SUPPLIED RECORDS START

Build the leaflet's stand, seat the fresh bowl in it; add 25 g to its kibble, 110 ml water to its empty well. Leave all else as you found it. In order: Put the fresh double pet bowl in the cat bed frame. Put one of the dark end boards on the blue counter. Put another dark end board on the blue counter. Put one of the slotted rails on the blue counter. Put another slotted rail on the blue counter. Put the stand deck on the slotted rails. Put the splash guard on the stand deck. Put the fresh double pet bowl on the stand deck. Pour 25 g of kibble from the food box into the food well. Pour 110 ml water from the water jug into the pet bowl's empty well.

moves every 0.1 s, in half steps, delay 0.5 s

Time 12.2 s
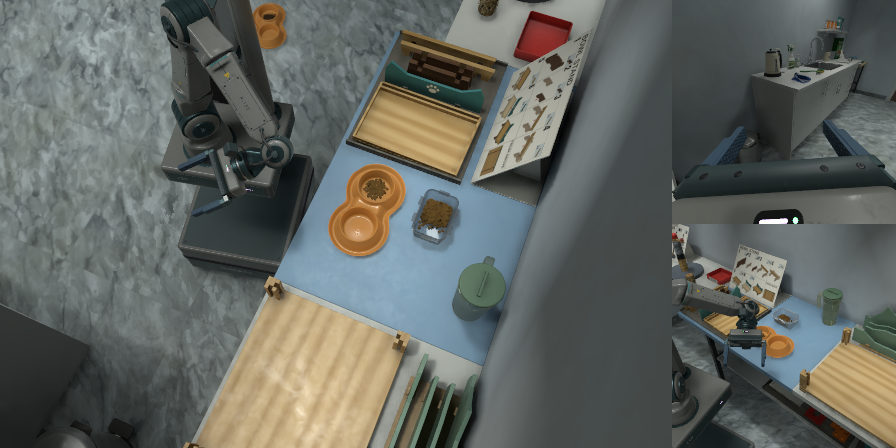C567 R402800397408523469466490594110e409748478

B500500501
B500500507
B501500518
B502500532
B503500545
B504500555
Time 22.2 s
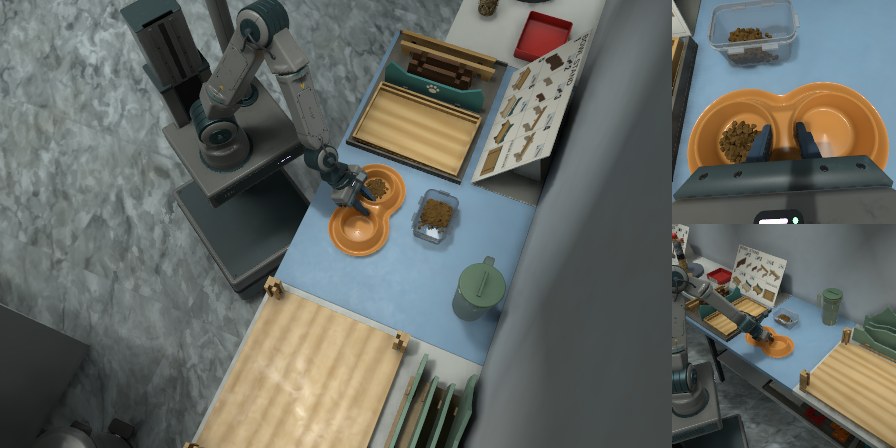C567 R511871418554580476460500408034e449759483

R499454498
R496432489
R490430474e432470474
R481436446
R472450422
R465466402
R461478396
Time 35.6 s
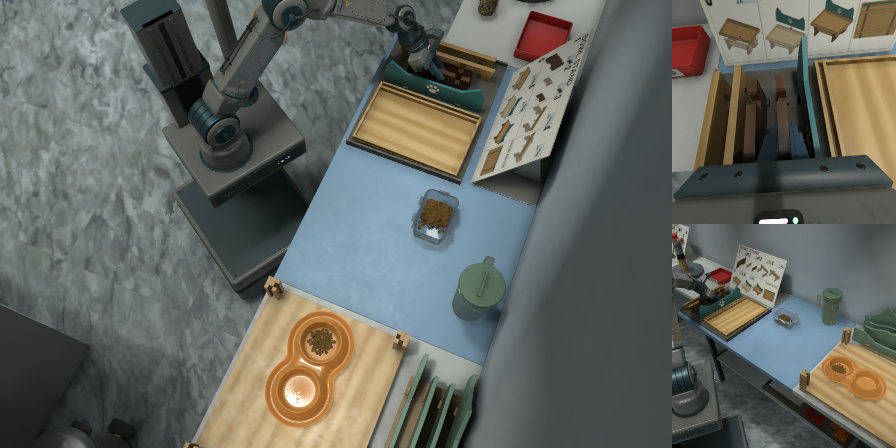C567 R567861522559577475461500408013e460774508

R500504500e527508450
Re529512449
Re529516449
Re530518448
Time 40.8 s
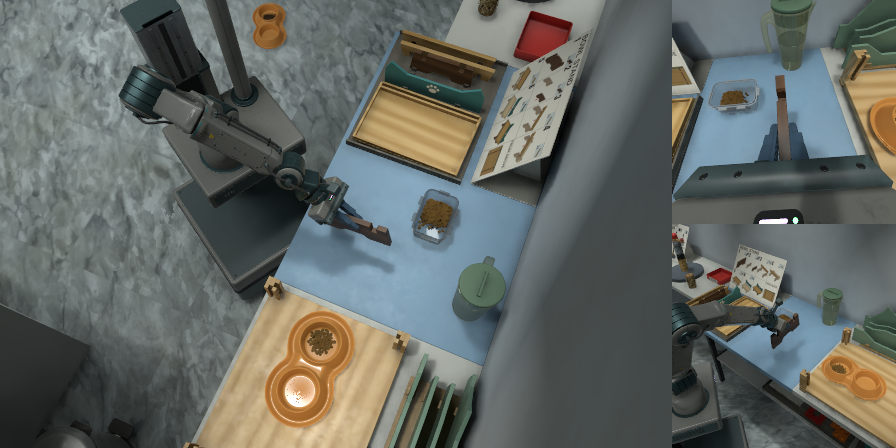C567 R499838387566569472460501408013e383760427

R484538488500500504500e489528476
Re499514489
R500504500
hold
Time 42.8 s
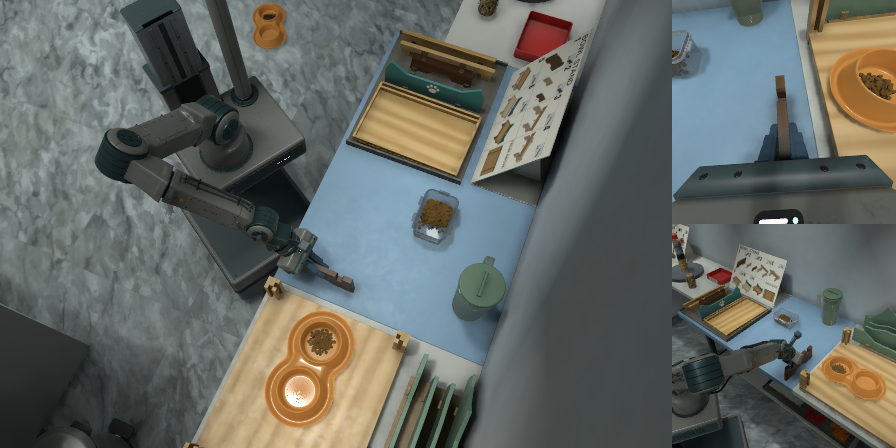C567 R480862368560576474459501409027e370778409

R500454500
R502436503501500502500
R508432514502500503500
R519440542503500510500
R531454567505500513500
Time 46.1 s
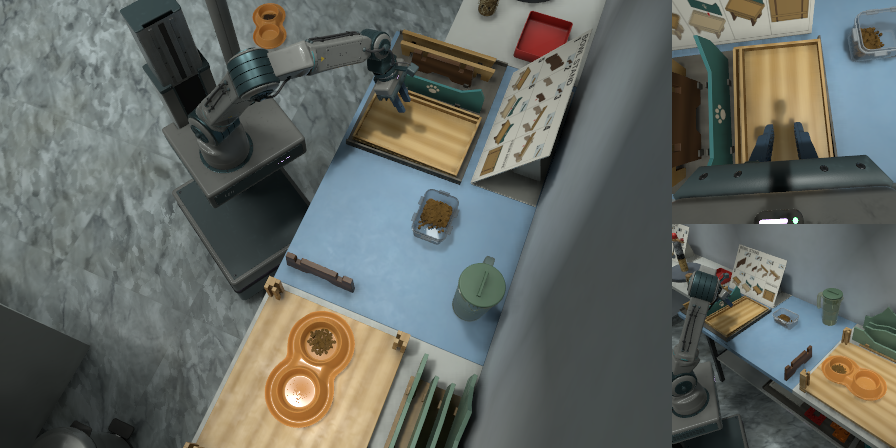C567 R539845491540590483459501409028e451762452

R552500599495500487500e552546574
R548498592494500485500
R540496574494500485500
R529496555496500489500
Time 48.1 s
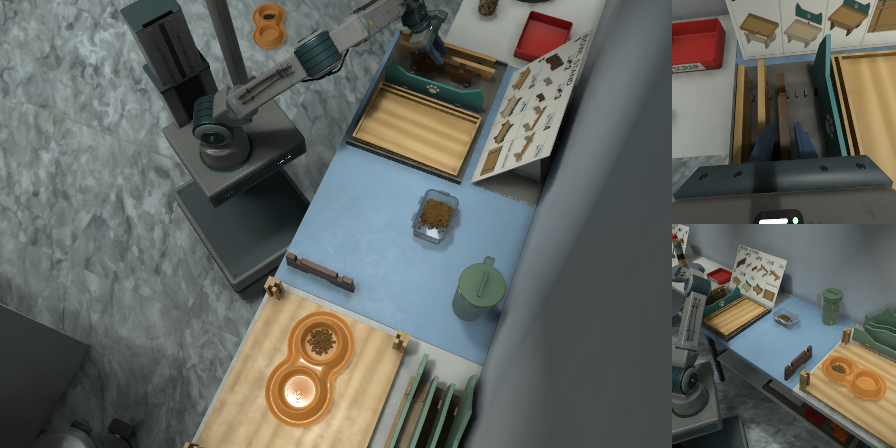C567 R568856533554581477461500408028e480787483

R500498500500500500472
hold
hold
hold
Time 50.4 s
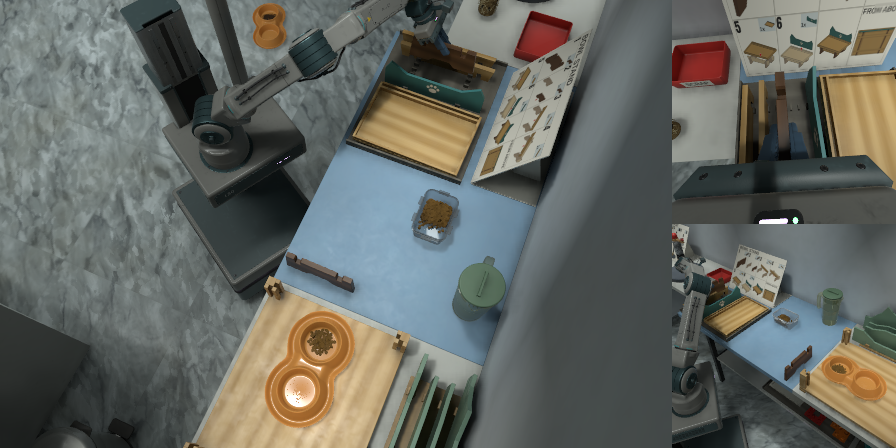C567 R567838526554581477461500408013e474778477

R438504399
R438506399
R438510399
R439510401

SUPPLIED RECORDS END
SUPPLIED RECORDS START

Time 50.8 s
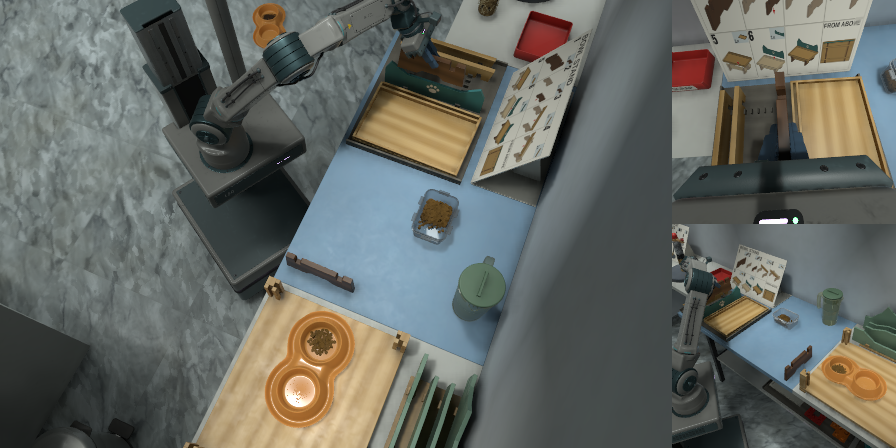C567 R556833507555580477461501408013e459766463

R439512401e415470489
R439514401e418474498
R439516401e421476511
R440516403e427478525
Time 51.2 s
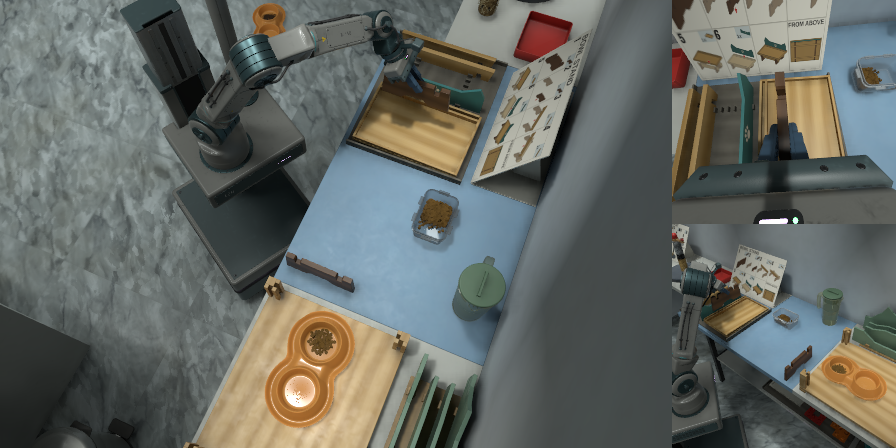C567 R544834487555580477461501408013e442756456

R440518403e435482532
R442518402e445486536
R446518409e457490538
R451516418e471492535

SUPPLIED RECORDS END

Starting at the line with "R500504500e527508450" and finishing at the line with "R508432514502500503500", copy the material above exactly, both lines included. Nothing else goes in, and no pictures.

R500504500e527508450
Re529512449
Re529516449
Re530518448
Time 40.8 s
C567 R499838387566569472460501408013e383760427

R484538488500500504500e489528476
Re499514489
R500504500
hold
Time 42.8 s
C567 R480862368560576474459501409027e370778409

R500454500
R502436503501500502500
R508432514502500503500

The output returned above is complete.